First, set the cooked chicken aside in a bowl. Peel and dice the onion, peel and cut the carrots, and cut the celery and mushrooms into thin slices. Peel and mince the garlic. Rinse the rice in a fine mesh strainer under cold water.
Turn on the Instant Pot to Sauté mode. When the pot is hot, add the oil and wait for it to shimmer. Then, add the onions, celery, carrots, mushrooms, and garlic and sauté for 3-4 minutes, until the vegetables are slightly softened.
Add the broth, rice, seasonings and cooked chicken. Stir, then close and lock the Instant Pot lid. Turn the pressure valve to "Sealing", then manually set to cook at High pressure for 3 minutes.
After the 3 minutes are done, allow for a natural pressure release (NPR) for at least 10 minutes. Turn the pressure release valve to release any remaining steam, then carefully open and remove the lid.

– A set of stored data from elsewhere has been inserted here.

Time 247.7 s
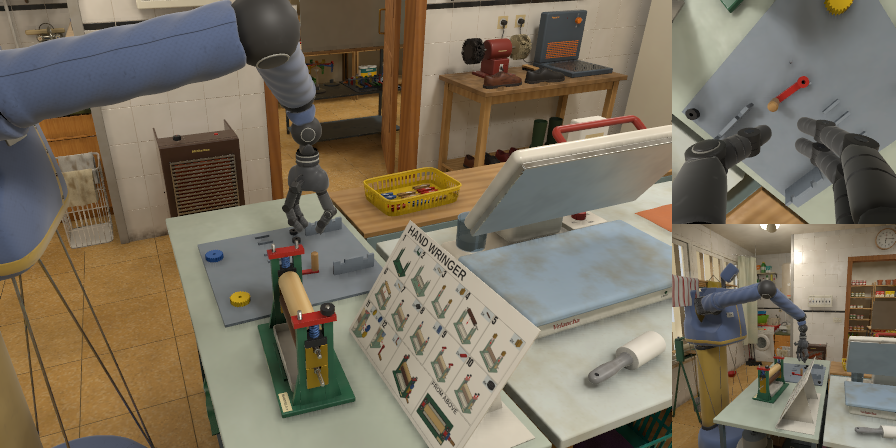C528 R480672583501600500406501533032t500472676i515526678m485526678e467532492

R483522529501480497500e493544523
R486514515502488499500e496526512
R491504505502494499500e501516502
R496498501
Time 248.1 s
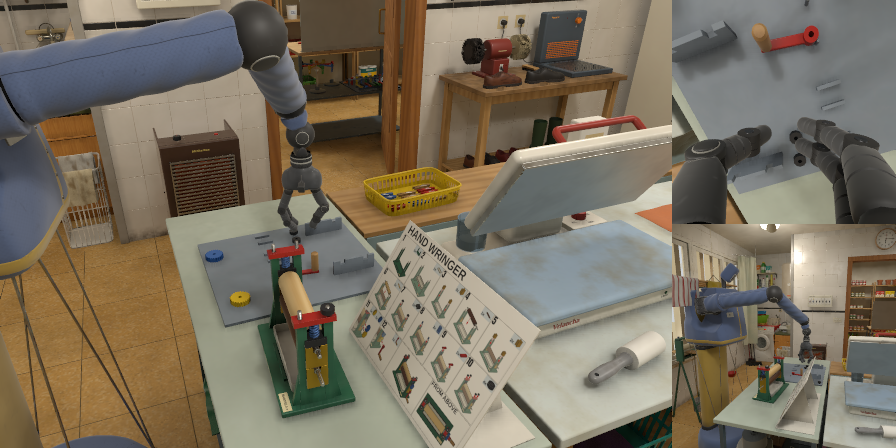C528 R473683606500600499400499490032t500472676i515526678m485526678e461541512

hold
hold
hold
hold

Taste the soup and season with additional salt and pepper if desired. Ladle into bowls and serve while warm.
Video
Notes
To use raw chicken, use 1 pound of boneless skinless breasts or thighs. You do not need to adjust the cooking time. Cut the chicken into bite-sized pieces and sauté it in the Instant Pot with the vegetables.
To store leftovers: Transfer room temperature soup to an airtight container or Ziploc bag and store in the refrigerator.
The soup tastes best when reheated and eaten within 24 hours, but it will keep for up to 5 days. The rice will continue to absorb liquid over time, so you may need to add a bit more chicken broth to thin it out before reheating.
*Instructions to make chicken and wild rice soup in a crock pot are noted in the post.